Conversely, you'd have to think of how to throttle the load when a queue is empty: at this moment, workers will just busy loop on the queue, waiting for messages to appear. In a real server environment, when loads happen in bursts, you will want to detect "idle" periods and reduce the polling frequency so as to conserve CPU power (at the same time allowing the CPU to maximize througput on other threads).

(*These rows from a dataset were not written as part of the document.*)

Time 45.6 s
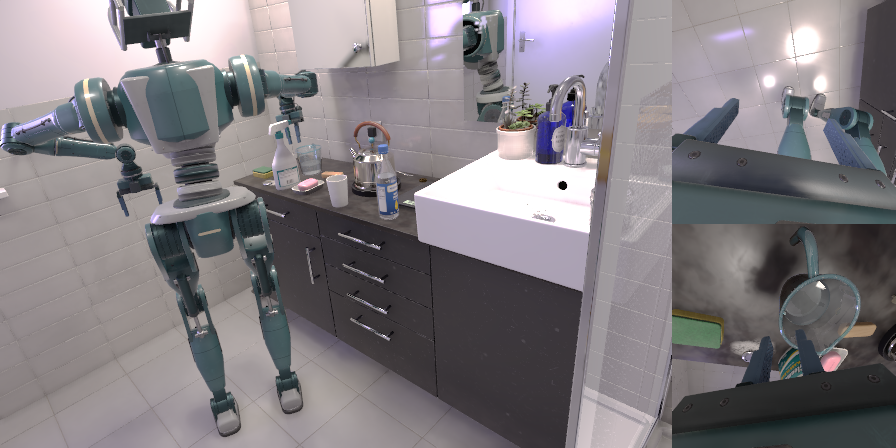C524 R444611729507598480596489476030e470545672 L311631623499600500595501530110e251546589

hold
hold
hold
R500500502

Included in this answer is the second, "hybrid" version (lock-free until queue saturation):

#include <boost/lockfree/spsc_queue.hpp>
#include <boost/scoped_ptr.hpp>
#include <boost/thread.hpp>
#include <memory>
#include <iostream>
#include <iterator>

namespace blf = boost::lockfree;

static boost::atomic_bool shutdown(false);

static void nanosleep()
{
    //boost::this_thread::yield();
    boost::this_thread::sleep_for(boost::chrono::nanoseconds(1));
}

struct Worker
{
    typedef blf::spsc_queue<std::string > queue;
    typedef std::unique_ptr<queue> qptr;
    qptr incoming, outgoing;
    size_t congestion = 0;

    Worker() : incoming(new queue(64)), outgoing(new queue(64)) 
    {
    }

    void operator()()
    {
        std::string request;
        while (!shutdown)
        {
            while (incoming->pop(request)) 
                while (!outgoing->push("Ack: " + request))
                    ++congestion, nanosleep();
        }
    }
};

int main()
{
    boost::thread_group g;

    std::vector<Worker> workers(10);
    std::vector<size_t> responses_received(workers.size());

    for (auto& w : workers)
        g.create_thread(boost::ref(w));

    // let's give them something to do
    const auto num_requests = (1ul<<20);
    std::string response;
    size_t congestion = 0;

    for (size_t total_sent = 0, total_received = 0; total_sent < num_requests || total_received < num_requests;)
    {
        if (total_sent < num_requests)
        {
            // send to a random worker
            auto& to = workers[rand() % workers.size()];
            if (to.incoming->push("request " + std::to_string(total_sent)))
                ++total_sent;
            else
                congestion++;
        }

        if (total_received < num_requests)
        {
            static size_t round_robin = 0;
            auto from = (++round_robin) % workers.size();
            if (workers[from].outgoing->pop(response))
            {
                ++responses_received[from];
                ++total_received;
            }
        }
    }

    auto const sum = std::accumulate(begin(responses_received), end(responses_received), size_t());
    std::cout << "\nReceived " << sum << " responses (";
    std::copy(begin(responses_received), end(responses_received), std::ostream_iterator<size_t>(std::cout, " "));
    std::cout << ")\n";

    shutdown = true;
    g.join_all();

    std::cout << "\nTotal: " << sum << " responses/" << num_requests << " requests\n";

    std::cout << "Main thread congestion: " << std::fixed << std::setprecision(1) << (100.0*congestion/num_requests) << "%\n";

    for (size_t idx = 0; idx < workers.size(); ++idx)
        std::cout << "Worker #" << idx << " congestion: " << std::fixed << std::setprecision(1) << (100.0*workers[idx].congestion/responses_received[idx]) << "%\n";
}

[¹] "very little time" being, as ever, a relative notion that roughly means "less time than the average time between new messages". E.g. if you have 100 requests per seconds, then 5ms processing time would be "very little" for a single-threaded system. However, if you have 10k requests per second, 1 ms processing time would be about the limit on a 16-core server.